Similarity Search Libraries

FAISS is the most established library, but the vector search ecosystem has grown rapidly. Here is a brief overview of the major options:

  • FAISS (Meta): The gold standard for research and production. Supports CPU and GPU, with extensive index types (Flat, IVF, HNSW, PQ, and combinations). Written in C++ with Python bindings. Best for you if you need fine-grained control over index construction.

  • Annoy (Spotify): Uses random projection trees. Simple API, memory-maps indexes for efficient loading, and supports sharing indexes across processes. Good for medium-scale applications where simplicity matters. Does not support adding vectors after index construction.

  • ScaNN (Google): Optimized for inner product search with a technique called anisotropic vector quantization. Achieves state-of-the-art speed-recall trade-offs on several benchmarks. Good for production systems that need the best possible performance.

  • HNSWlib: A standalone C++ implementation of the HNSW algorithm with Python bindings. Lighter weight than FAISS, focused exclusively on the HNSW index type. A good choice if you only need HNSW and want minimal dependencies.

  • Qdrant, Milvus, Weaviate, Pinecone: These are full vector databases rather than libraries. They add persistence, filtering, distributed search, and managed hosting on top of the core ANN algorithms. We will discuss the distinction between vector search libraries and vector databases when we cover RAG system architecture.

For this chapter, we have focused on FAISS because of its versatility and widespread adoption. The specific index structures it offers (HNSW, IVF, PQ) are explored in depth in the following chapters.

Limitations and Practical Considerations

Vector similarity search is powerful but comes with important caveats that affect real-world RAG systems.

A key limitation is that vector similarity is not semantic equivalence, as two documents can have high cosine similarity without being truly relevant to the query, and genuinely relevant documents can sometimes have lower similarity scores than irrelevant ones. This happens because embedding models compress complex, nuanced meaning into fixed-size vectors, and information is inevitably lost in this compression. A query about "python programming" might retrieve documents about actual pythons if the embedding model does not sufficiently distinguish context. This is one reason why RAG pipelines typically include a reranking stage (covered later in this part), which uses a more expensive cross-encoder model to rescore the top candidates.
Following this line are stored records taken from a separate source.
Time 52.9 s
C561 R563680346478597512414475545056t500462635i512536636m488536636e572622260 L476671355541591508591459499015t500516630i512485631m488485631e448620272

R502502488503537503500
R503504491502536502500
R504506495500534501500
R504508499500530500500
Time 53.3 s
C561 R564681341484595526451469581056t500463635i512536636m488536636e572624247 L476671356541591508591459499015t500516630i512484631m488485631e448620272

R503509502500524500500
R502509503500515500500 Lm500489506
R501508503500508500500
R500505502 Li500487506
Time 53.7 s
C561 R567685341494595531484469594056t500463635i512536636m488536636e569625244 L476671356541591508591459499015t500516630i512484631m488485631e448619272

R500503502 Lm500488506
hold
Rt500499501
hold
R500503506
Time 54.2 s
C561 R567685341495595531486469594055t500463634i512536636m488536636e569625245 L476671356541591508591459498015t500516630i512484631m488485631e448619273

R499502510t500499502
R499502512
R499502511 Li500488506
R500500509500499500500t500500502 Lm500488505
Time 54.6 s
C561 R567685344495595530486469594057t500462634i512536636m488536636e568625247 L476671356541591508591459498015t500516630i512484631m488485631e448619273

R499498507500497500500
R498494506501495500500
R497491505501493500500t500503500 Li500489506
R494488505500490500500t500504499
The curse of dimensionality also affects ANN algorithms in subtle ways. In very high-dimensional spaces, the ratio between the nearest and farthest neighbor distances shrinks, making all vectors appear roughly equidistant. Typical embedding dimensions (384-1536) are high enough that this effect is noticeable but not catastrophic. However, it means that ANN algorithms cannot offer the same theoretical guarantees in high dimensions that they can in low dimensions. In practice, the learned structure of real embeddings (which are not uniformly distributed but cluster meaningfully) counteracts this effect, and ANN methods work much better on real data than worst-case theory would suggest.

Memory remains a persistent practical concern. Storing 100 million 768-dimensional vectors in float32 requires about 288 GB of RAM, before accounting for the additional memory needed by the index structure itself (graph edges for HNSW, centroid tables for IVF, etc.). Product Quantization and other compression techniques, which we cover in a dedicated chapter, can reduce this by 10-30x, but at the cost of reduced recall. Designing a system that balances memory, speed, and accuracy for a given hardware budget is one of the core engineering challenges in production RAG.

Finally, vector search indexes are generally static or semi-static. While some structures (like HNSW) support incremental insertion, most achieve their best performance when built once on the full dataset. Frequent updates, such as adding or deleting documents in real time, can degrade index quality or require expensive rebuilds. This matters for applications where the document collection changes continuously, and various strategies exist to handle it, from periodic index rebuilds to tiered architectures that combine a large static index with a small dynamic one.

Summary

This chapter established the foundations of vector similarity search, the core retrieval operation in any RAG pipeline.

Distance metrics define what "similar" means in vector space. Cosine similarity (direction-based) is the default for text embeddings, while dot product is equivalent for normalized vectors and Euclidean distance captures position-based proximity. Always match your search metric to your embedding model's training objective.

Exact search computes distances against every vector in the collection, guaranteeing perfect recall at O(nd)O(n \cdot d) cost per query. It is practical for small collections (under ~1 million vectors) but does not scale.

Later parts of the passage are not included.